A mixed week for citizen journalists as Steve Jobs declines to die

Good news: Steve Jobs did not have a major heart attack this week. Bad news: A serious "citizen journalism" misfire may have caused several heart attacks for investors anyway.

The "Steve Jobs heart attack" rumor, which started with a single post on the iReport site owned by CNN and spread rapidly through the blogosphere and parts of the mainstream media, illustrates the downside of throwing the doors of a news site open to anyone -- even as the week's financial and political news showed how effective and intelligent reader news gathering and commentary can be when it's done right.

Numerous attempts around the blogosphere Thursday to spot erroneous statements by vice presidential candidates Sen. Joe Biden and Gov. Sarah Palin during their debate that evening, turned up some solid nearly-real-time fact-checking -- a critical component to any sort of real journalism. Both candidates engendered frantic posts documenting misstatements, errors of fact, and bizarre factoid confirmations, including the news that "Bosniak" is a real word.

Meanwhile, the Jobs rumor circus opened early Friday when "johntw" -- a new commenter to iReport -- posted a claim that an anonymous source told "him" that Jobs was suffering heart attack-like symptoms and that paramedics were called. The post was on iReport for serveral hours, and was prominently displayed for at least part of that time. Apple heard about and issued a strong denial, and CNN later pulled the story from iReport -- but not before nervous investors dropped the stock price by nearly 7 percent.

CNN later issued a statement calling the original post "fraudulent," and investigations are underway as to whether it was a deliberate effort to tank the stock price or just some random "johntw" joker.

Since CNN pulled the entire item down, comments on the original post are presumably lost to the world. But over at Silicon Alley Investor, editor Henry Blodget documented the entire sequence of events -- and many of the comments he got on his coverage point to further kinks in the citizen-journalism plan.

A few quick-on-the-draw investors blamed Blodget's article, not the iReport original, for losses, as "Stu" did: "Mr Blodget, it was your website that was linked in my trading newsfeed, not CNN's iReport. You should know that even putting 'unconfirmed' in the title does not stop people from hitting the sell button. When it is something as serious as this, people don't hang around to ask whether it's true when the stock is starting to tank."

A few others such as "Bendo" even took the opportunity to raise the ghost of Blodget's past, when he paid out millions of dollars in settlements over charges of securities fraud: "I hope you Hank, Lindzon and Aarron Task do some serious jail time over this, you avoided it when you were doing the same sort of crap at Merril [sic]. I hope they nail your sorry *** to the wall this time. If I were you I'd start preparing a legal defense."

Other commenters noted that by branding iReport as a CNN property, the news network put its own credibility at the mercy of any anonymous writer, whatever her or his motives.

Charles F. Johnson, proprietor of Little Green Footballs, echoes that thought. "CNN's iReport site is no different from any other Internet discussion board -- random people posting random things, with almost no editorial oversight.

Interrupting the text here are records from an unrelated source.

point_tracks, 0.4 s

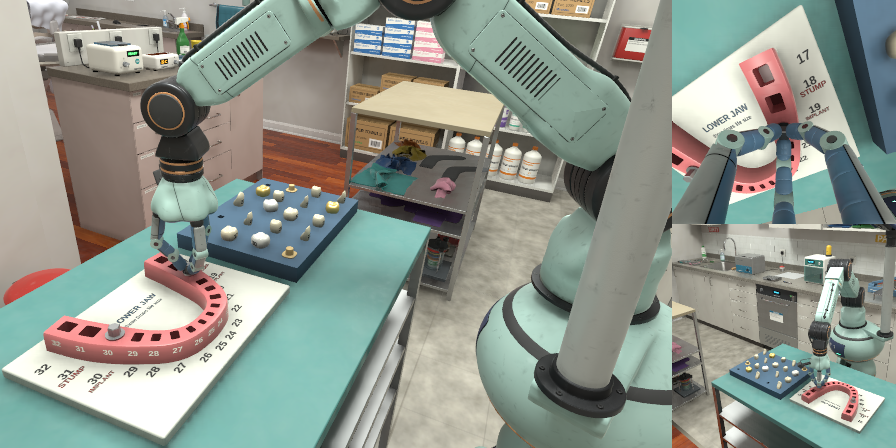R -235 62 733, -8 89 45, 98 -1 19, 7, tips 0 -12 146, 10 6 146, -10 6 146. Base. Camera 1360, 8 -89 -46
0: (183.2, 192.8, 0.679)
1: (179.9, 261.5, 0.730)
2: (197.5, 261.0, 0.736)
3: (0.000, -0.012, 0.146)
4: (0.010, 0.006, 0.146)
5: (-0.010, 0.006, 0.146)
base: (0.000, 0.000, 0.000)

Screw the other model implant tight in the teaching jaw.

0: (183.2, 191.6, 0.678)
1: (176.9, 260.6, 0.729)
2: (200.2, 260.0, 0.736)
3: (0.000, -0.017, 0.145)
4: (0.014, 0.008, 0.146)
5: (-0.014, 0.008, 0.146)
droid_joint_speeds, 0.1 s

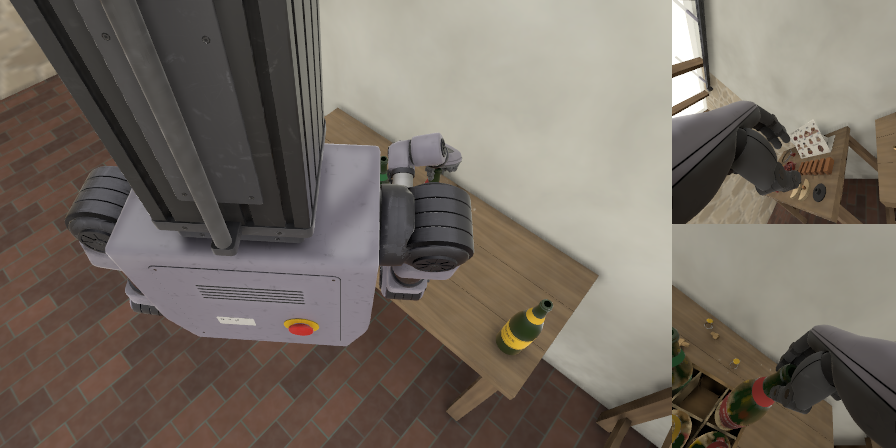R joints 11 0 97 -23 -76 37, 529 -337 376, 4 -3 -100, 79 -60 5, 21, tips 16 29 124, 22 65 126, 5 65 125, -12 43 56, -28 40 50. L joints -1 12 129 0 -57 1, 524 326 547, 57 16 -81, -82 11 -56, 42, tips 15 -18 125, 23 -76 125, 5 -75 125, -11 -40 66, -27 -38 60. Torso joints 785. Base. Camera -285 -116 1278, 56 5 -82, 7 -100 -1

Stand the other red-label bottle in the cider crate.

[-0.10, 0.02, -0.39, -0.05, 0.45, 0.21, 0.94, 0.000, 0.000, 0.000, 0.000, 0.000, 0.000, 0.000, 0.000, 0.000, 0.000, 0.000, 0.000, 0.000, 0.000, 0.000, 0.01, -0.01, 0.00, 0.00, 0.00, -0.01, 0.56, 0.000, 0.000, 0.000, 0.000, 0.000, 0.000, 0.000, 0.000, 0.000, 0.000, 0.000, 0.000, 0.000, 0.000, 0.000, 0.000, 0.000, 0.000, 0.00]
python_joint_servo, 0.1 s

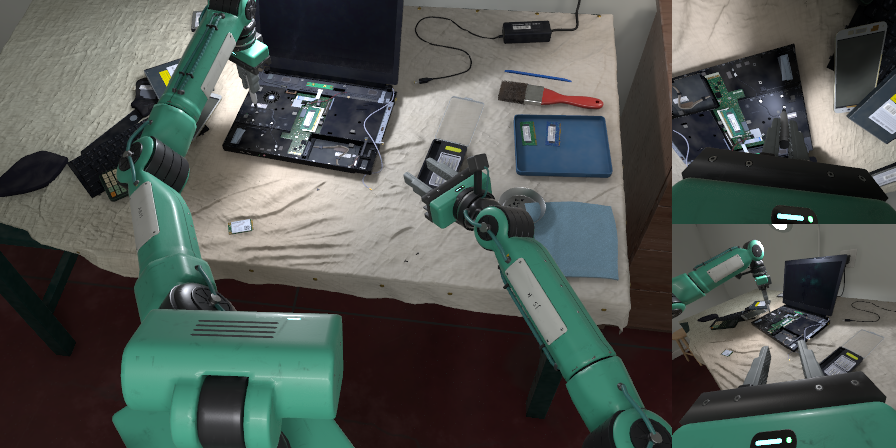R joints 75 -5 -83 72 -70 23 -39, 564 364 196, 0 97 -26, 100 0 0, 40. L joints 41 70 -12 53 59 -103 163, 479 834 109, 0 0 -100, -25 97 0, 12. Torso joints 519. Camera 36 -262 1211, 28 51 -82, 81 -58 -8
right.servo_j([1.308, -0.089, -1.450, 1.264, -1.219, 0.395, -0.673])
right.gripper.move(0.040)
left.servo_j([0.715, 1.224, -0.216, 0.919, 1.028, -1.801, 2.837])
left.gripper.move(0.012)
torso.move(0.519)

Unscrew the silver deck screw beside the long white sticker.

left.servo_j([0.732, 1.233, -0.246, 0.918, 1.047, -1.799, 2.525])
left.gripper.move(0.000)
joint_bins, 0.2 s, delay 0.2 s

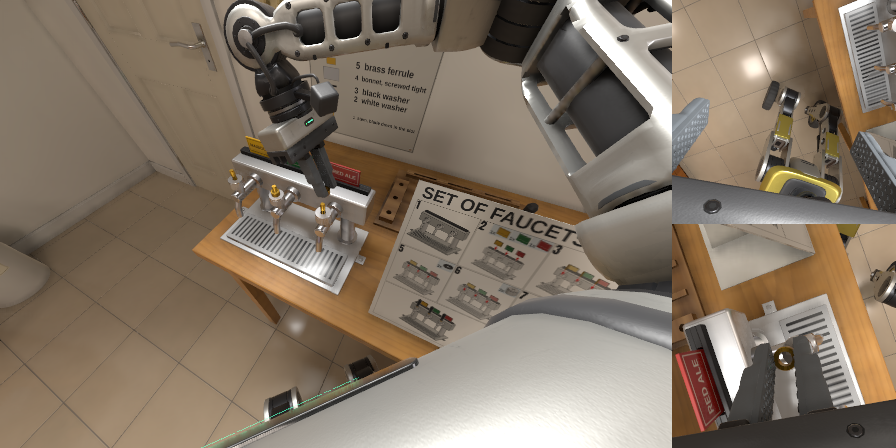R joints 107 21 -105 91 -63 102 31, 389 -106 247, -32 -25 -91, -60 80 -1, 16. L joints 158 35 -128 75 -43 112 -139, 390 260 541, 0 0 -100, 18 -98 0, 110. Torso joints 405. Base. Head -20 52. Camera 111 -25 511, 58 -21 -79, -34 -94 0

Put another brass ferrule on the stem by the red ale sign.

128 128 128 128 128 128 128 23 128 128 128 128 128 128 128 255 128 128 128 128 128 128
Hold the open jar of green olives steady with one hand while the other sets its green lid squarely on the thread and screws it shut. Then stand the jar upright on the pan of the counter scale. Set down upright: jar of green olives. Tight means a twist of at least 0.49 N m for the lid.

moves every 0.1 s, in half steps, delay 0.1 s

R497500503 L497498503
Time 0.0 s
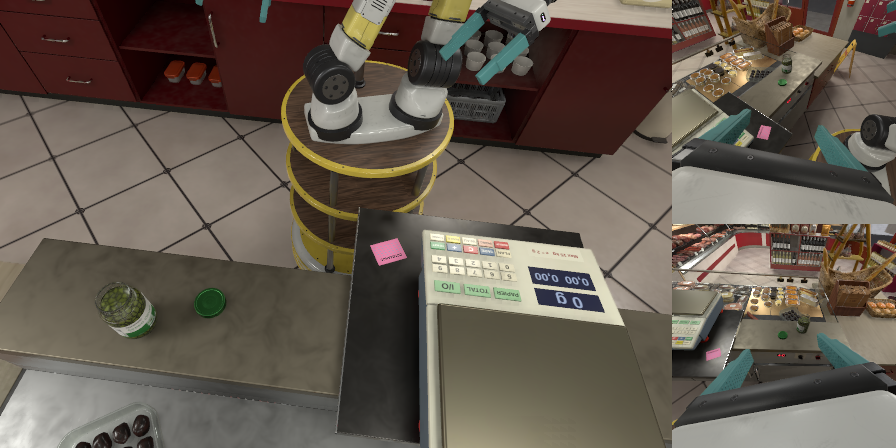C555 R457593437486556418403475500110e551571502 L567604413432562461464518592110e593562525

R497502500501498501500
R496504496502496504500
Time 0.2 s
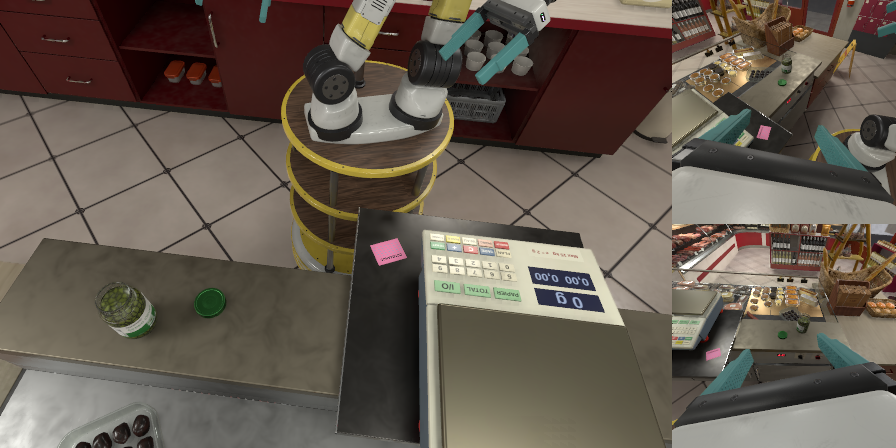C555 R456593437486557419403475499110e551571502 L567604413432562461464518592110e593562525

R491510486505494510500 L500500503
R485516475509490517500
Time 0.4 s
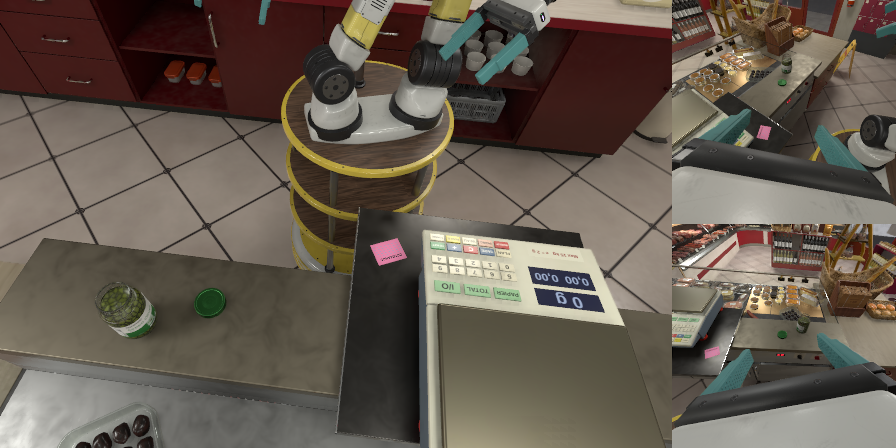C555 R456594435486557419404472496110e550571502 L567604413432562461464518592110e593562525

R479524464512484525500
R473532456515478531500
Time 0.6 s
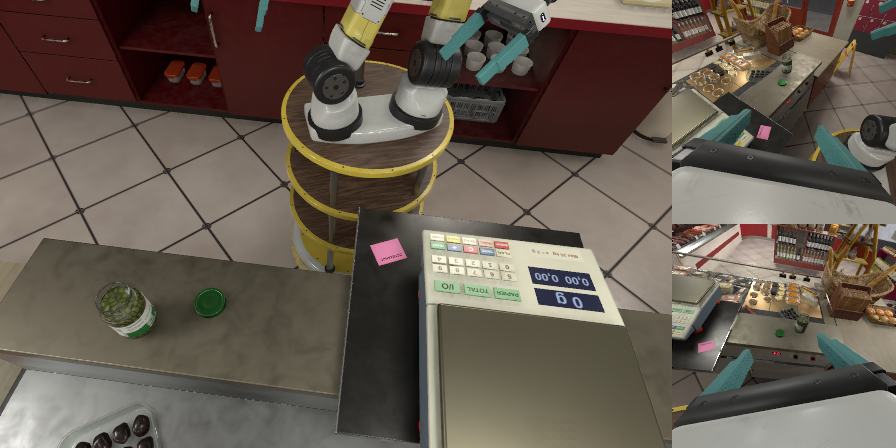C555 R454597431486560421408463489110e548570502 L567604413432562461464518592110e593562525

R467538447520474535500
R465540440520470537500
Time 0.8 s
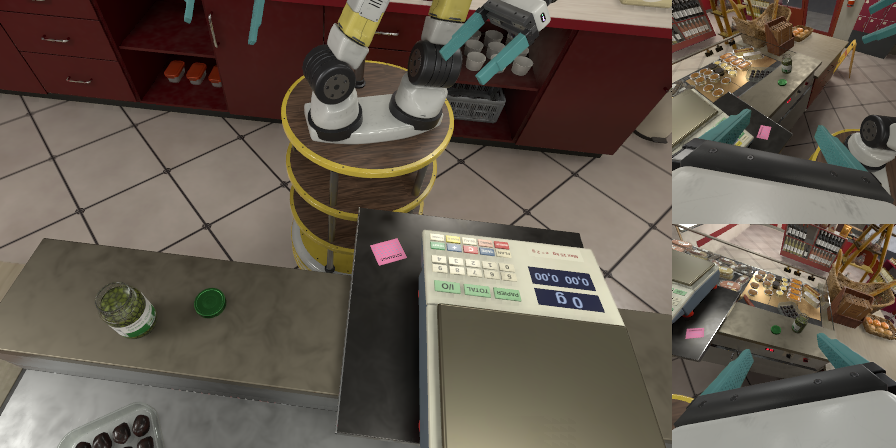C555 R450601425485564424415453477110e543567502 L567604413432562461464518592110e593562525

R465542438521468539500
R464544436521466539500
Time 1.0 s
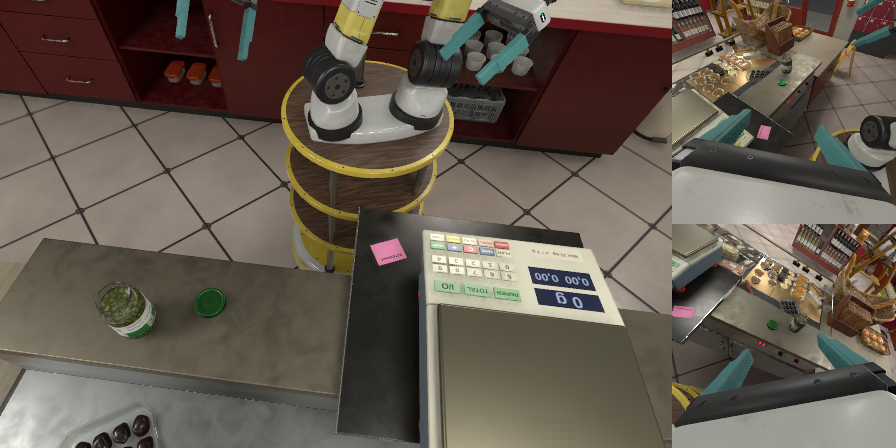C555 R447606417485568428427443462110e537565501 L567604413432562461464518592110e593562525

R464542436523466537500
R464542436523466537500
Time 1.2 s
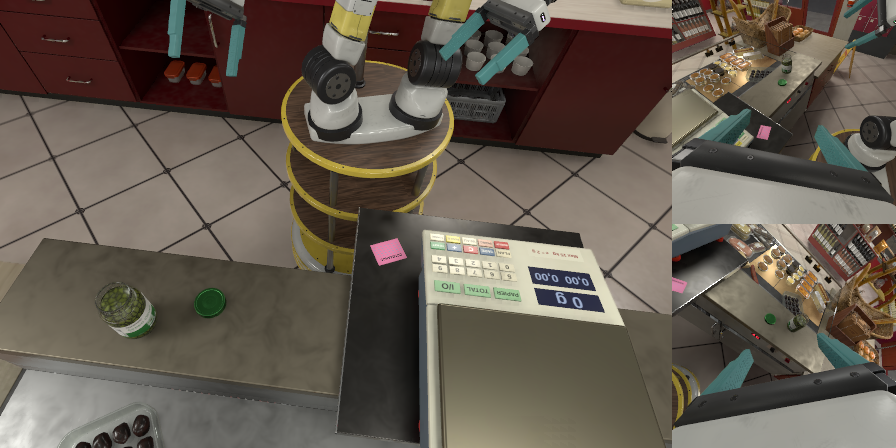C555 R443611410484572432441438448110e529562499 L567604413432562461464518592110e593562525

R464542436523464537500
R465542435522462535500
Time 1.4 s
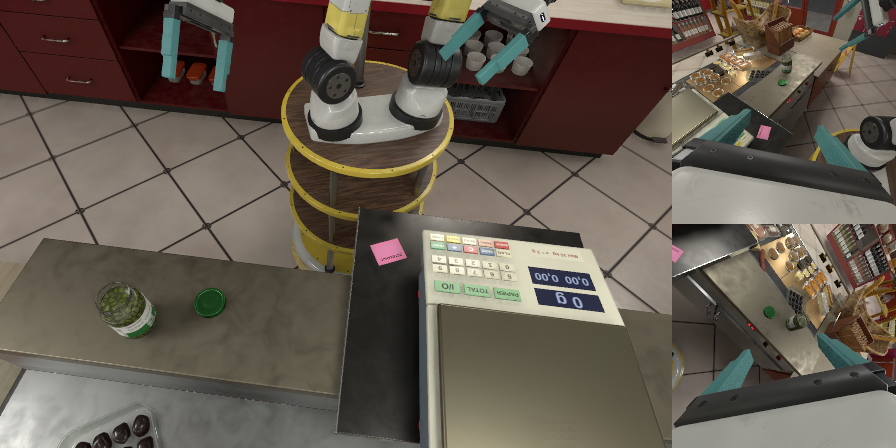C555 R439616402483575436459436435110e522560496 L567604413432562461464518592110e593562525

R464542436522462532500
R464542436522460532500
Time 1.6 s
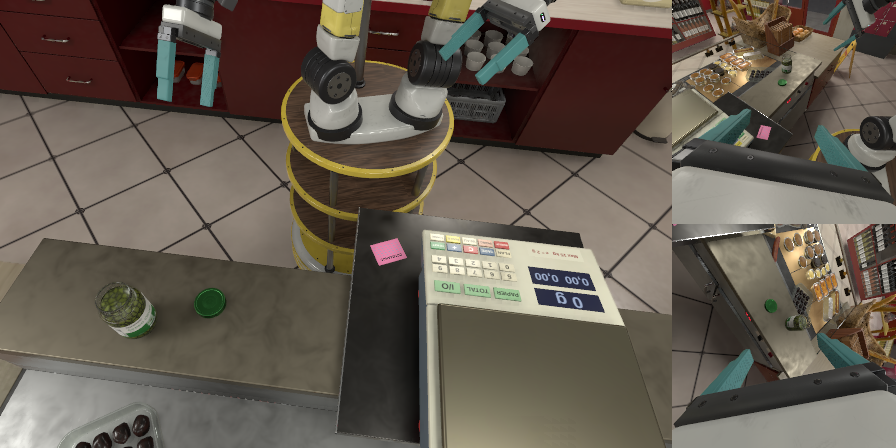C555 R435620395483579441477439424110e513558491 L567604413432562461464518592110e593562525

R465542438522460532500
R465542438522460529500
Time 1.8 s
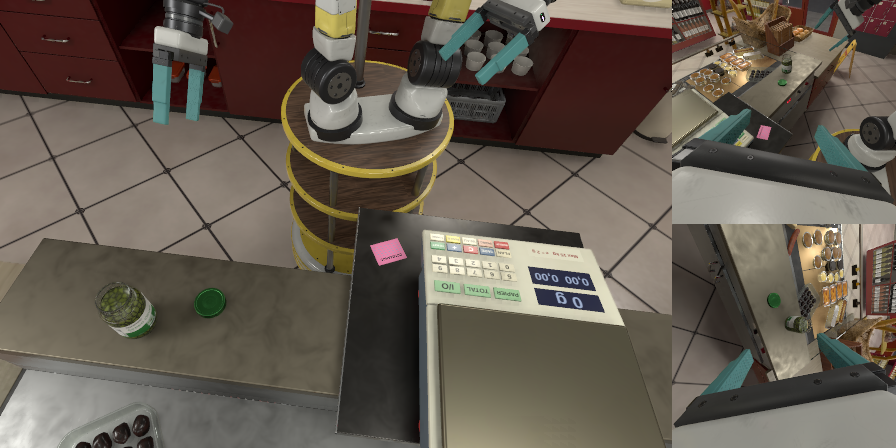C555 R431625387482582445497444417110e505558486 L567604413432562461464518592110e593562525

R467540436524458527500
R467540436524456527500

There's a 'flag for review' button, but I can see no evidence that this is ever used by CNN for anything.

"The site is full of hate speech, lunatic ranting, and unsubstantiated rumors -- this Steve Jobs story is just the latest example," Johnson continued. "When [former White House press secretary] Tony Snow died, there was a deluge of sheer hatred posted there, and no one did anything about it -- which raises the question of whether they: 1) approve of that kind of stuff, or 2) just don't care."

Media sites can't just throw open the doors and watch the page view counters spin, Johnson added. "The only way to make a community site work well, without descending into non-stop trollery and hateful garbage, is to monitor things carefully and stop rumors like the Steve Jobs one as soon as they're started. This is one key to LGF's success; if you don't take charge and keep things on track, it will inevitably be derailed by the chaotic, inherently irresponsible nature of the Internet."

Johnson brewed his own blog engine and developed his own tools for monitoring comments and stopping abuse quickly; other sites take a "post-moderation" approach to input. And though the two situations threw reader-contributed "citizen" journalism into the spotlight, it's good to remember that more traditional media outlets fall down too: The last hysteria-based hiccup in Apple's stock price happened in September when Steve Jobs' obit hit the wires prematurely...courtesy of Bloomberg News Service.